"Anytime you get extra work like that it's good," Mitch Hilligoss said of Instructs. "I was hampered a little bit by a hamstring injury but I got to sit in on meetings and got some work in towards the end of it."
Injuring his hamstring in the final game of the South Atlantic season while stealing third base, Hilligoss and the Yankees didn't expect him to see any game action.
"I tried to swing on that first day we got back down there for Instructs," he revealed. "The first couple of swings were fine in the cages and then when we go into live batting practice I couldn't twist the way I needed on that front leg.
"That was something going in, that it would be questionable and lucky if I did get into one [game]. The games weren't necessarily the biggest part. Obviously I would have liked to have played in one to put some of the things that I learned into the games but I wasn't able to, that's part of it I guess."
Unable to participate in actual games, he did get plenty of reps and instruction at second base during intense fielding drills, which was the original plan anyway.
"I did get some work in there [second base]," said Hilligoss. "It bothered me a little bit laterally but we worked mostly on double-play feeds and positioning like that. I did get some work in at second base but it was just to get my feet wet so some time in the future if they do need to move me, that's an option. I got the job accomplished what I needed to get done when I was there."

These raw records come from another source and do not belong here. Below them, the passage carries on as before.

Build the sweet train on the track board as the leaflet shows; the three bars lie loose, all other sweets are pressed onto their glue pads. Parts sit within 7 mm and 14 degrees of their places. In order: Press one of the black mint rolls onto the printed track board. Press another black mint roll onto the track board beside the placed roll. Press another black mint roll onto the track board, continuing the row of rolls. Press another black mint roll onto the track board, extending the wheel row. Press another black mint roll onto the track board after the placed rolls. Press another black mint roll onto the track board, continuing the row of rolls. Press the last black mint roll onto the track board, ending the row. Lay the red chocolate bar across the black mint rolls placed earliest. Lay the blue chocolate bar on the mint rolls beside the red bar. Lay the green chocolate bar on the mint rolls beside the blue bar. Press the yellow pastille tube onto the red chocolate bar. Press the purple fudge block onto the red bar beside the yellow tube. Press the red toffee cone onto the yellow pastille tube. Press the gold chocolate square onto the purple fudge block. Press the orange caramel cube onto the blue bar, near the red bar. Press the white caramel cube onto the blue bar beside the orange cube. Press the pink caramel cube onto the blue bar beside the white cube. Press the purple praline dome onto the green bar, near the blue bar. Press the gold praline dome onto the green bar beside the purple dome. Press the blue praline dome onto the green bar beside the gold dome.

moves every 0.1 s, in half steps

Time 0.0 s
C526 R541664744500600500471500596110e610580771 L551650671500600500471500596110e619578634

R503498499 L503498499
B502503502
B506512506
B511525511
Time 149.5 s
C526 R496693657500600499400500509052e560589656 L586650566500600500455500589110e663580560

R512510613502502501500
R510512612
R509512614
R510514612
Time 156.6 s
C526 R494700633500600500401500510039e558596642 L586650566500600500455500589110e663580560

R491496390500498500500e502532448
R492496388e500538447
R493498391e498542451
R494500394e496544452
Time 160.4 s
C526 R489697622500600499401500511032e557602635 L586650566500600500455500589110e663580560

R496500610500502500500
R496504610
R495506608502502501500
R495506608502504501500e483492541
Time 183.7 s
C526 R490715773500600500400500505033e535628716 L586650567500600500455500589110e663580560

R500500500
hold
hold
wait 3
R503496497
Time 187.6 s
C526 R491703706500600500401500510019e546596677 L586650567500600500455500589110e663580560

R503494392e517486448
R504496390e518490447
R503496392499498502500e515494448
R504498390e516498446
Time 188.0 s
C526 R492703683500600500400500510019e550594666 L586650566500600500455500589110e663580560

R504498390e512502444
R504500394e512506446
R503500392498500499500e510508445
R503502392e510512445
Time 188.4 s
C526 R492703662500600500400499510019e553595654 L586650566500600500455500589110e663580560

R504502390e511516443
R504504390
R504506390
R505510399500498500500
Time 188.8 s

Prior to moving to third base in Staten Island a year ago the former Purdue Boilermaker played shortstop growing up. While he had plenty of experience in the middle infield, it was quite different for him playing the other side.
"It is obviously. The angle on the turns for the double-play is different and it's probably the hardest. It changes your direction of momentum.
"To be able to pivot your feet and actually re-direct everything to first base is probably the hardest part about it. The double-play feeds are similar yet so much different. You've got to use more footwork."
Needing more footwork is part of the equation. The other is developing more flexibility in his lower-half and improving that has now become one of his top priorities for this offseason.
"I think that would be a good way of saying it, just stay flexible," he admitted. "At the end of Instructs meeting, we wanted to see what second base was like.
"We saw what we needed to see and as of right now I'm a third baseman, but hopefully now they know I can play second base or at least be efficient enough that if something were to happen or fortunate to move up, I could play second base."
Only getting to 75 or 80 percent health-wise by the end of Instructs, the 22-year old did work some in the cages offensively and took fielding practice at both second base and third base during mini-camp.
But while he says he felt quite comfortable at second base by the end, he also knows third base will remain his home for the foreseeable future.
"I didn't think it was bad," he said of how he felt at second base. "The more I was there, the more I talked with [the coaches] - a lot of the time we'd sit there and talk about situations - all that helps.
"They explained what the plan maybe was, that I could be moving. It's not in concrete as far as I know and when I left [Instructs] I was still a third baseman."